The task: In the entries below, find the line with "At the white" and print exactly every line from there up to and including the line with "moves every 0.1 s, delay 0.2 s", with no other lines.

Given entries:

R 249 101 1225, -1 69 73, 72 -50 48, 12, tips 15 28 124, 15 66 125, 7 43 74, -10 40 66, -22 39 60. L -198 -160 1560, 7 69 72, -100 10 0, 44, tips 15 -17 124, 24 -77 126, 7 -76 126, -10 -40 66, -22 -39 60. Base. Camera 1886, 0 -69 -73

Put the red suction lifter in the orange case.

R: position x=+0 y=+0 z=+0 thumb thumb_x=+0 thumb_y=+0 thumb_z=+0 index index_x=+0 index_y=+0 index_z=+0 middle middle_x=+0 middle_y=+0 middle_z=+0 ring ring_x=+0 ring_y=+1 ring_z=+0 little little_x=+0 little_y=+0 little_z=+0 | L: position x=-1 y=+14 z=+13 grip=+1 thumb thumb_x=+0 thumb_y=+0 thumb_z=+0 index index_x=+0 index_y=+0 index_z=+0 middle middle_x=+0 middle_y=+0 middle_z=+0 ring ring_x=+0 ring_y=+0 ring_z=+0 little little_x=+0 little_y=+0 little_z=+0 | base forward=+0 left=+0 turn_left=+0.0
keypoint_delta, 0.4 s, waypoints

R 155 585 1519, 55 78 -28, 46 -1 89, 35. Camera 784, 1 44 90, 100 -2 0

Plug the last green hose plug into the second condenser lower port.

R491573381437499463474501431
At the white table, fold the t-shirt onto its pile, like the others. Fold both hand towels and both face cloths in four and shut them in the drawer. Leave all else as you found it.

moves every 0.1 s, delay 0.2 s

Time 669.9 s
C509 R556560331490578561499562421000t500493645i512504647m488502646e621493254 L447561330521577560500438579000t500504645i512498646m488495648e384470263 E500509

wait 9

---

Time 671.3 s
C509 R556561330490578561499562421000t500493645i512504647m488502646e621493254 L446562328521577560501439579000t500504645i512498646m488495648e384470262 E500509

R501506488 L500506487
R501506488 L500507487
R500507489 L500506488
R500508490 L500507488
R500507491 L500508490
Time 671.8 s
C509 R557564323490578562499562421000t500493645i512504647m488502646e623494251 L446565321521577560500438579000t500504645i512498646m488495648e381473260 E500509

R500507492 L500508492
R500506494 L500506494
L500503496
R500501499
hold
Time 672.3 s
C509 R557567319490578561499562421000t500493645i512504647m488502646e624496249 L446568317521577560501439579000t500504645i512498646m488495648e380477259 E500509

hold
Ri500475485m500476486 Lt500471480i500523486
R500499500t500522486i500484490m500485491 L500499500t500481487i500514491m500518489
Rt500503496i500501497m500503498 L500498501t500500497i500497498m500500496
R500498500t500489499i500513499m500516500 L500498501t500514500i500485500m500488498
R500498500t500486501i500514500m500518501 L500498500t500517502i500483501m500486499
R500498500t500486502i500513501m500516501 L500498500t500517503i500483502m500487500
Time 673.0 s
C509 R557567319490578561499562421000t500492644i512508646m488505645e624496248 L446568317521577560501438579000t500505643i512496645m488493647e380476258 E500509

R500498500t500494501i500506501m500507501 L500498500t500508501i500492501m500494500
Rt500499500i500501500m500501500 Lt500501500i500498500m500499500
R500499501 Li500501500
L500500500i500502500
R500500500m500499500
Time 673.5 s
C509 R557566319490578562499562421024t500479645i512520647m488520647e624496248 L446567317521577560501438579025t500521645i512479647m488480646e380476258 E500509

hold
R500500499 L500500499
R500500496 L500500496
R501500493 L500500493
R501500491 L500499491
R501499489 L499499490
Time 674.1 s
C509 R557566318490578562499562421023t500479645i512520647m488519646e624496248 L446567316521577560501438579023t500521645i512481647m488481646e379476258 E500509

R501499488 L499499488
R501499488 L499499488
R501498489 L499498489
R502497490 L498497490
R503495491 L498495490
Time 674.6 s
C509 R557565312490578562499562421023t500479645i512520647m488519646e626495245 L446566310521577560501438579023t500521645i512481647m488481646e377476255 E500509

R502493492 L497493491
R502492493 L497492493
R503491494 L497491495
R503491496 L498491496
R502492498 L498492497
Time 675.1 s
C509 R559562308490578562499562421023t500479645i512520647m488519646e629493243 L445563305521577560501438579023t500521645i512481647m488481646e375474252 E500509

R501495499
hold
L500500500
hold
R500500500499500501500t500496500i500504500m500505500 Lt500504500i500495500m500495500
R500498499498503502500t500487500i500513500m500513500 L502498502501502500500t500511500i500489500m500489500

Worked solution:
At the white table, fold the t-shirt onto its pile, like the others. Fold both hand towels and both face cloths in four and shut them in the drawer. Leave all else as you found it.

moves every 0.1 s, delay 0.2 s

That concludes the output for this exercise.